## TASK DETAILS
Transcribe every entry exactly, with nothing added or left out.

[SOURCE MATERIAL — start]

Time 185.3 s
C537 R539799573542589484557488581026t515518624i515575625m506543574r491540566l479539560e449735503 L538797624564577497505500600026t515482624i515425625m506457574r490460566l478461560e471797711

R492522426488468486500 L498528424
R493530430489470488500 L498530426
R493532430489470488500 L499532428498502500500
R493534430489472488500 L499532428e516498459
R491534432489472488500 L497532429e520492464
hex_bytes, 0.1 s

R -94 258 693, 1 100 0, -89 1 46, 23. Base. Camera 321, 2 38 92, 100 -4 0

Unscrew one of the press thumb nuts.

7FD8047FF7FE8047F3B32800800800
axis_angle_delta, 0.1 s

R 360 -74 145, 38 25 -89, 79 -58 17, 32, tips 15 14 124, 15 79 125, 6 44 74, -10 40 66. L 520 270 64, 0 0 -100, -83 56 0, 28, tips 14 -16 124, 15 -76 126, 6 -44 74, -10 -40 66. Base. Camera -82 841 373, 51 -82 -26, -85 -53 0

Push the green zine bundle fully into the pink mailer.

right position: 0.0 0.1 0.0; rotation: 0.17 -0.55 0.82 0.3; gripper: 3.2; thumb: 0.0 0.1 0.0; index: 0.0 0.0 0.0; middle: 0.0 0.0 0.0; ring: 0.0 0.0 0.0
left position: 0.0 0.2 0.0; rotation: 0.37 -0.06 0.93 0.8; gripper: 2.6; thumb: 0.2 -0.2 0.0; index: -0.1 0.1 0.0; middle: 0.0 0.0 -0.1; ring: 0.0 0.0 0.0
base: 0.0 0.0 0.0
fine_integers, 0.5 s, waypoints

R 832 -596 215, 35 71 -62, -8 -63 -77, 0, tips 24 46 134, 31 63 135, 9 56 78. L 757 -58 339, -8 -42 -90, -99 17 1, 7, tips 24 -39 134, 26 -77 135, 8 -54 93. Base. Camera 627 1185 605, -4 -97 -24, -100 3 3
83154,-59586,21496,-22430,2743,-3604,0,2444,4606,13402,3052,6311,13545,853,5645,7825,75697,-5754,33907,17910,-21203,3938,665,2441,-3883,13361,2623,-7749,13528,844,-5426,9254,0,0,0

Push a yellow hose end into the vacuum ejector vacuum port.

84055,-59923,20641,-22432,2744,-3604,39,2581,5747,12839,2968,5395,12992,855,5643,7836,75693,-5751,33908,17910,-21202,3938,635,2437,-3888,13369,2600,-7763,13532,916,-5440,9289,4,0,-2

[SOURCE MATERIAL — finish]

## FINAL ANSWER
Time 185.3 s
C537 R539799573542589484557488581026t515518624i515575625m506543574r491540566l479539560e449735503 L538797624564577497505500600026t515482624i515425625m506457574r490460566l478461560e471797711

R492522426488468486500 L498528424
R493530430489470488500 L498530426
R493532430489470488500 L499532428498502500500
R493534430489472488500 L499532428e516498459
R491534432489472488500 L497532429e520492464
hex_bytes, 0.1 s

R -94 258 693, 1 100 0, -89 1 46, 23. Base. Camera 321, 2 38 92, 100 -4 0

Unscrew one of the press thumb nuts.

7FD8047FF7FE8047F3B32800800800
axis_angle_delta, 0.1 s

R 360 -74 145, 38 25 -89, 79 -58 17, 32, tips 15 14 124, 15 79 125, 6 44 74, -10 40 66. L 520 270 64, 0 0 -100, -83 56 0, 28, tips 14 -16 124, 15 -76 126, 6 -44 74, -10 -40 66. Base. Camera -82 841 373, 51 -82 -26, -85 -53 0

Push the green zine bundle fully into the pink mailer.

right position: 0.0 0.1 0.0; rotation: 0.17 -0.55 0.82 0.3; gripper: 3.2; thumb: 0.0 0.1 0.0; index: 0.0 0.0 0.0; middle: 0.0 0.0 0.0; ring: 0.0 0.0 0.0
left position: 0.0 0.2 0.0; rotation: 0.37 -0.06 0.93 0.8; gripper: 2.6; thumb: 0.2 -0.2 0.0; index: -0.1 0.1 0.0; middle: 0.0 0.0 -0.1; ring: 0.0 0.0 0.0
base: 0.0 0.0 0.0
fine_integers, 0.5 s, waypoints

R 832 -596 215, 35 71 -62, -8 -63 -77, 0, tips 24 46 134, 31 63 135, 9 56 78. L 757 -58 339, -8 -42 -90, -99 17 1, 7, tips 24 -39 134, 26 -77 135, 8 -54 93. Base. Camera 627 1185 605, -4 -97 -24, -100 3 3
83154,-59586,21496,-22430,2743,-3604,0,2444,4606,13402,3052,6311,13545,853,5645,7825,75697,-5754,33907,17910,-21203,3938,665,2441,-3883,13361,2623,-7749,13528,844,-5426,9254,0,0,0

Push a yellow hose end into the vacuum ejector vacuum port.

84055,-59923,20641,-22432,2744,-3604,39,2581,5747,12839,2968,5395,12992,855,5643,7836,75693,-5751,33908,17910,-21202,3938,635,2437,-3888,13369,2600,-7763,13532,916,-5440,9289,4,0,-2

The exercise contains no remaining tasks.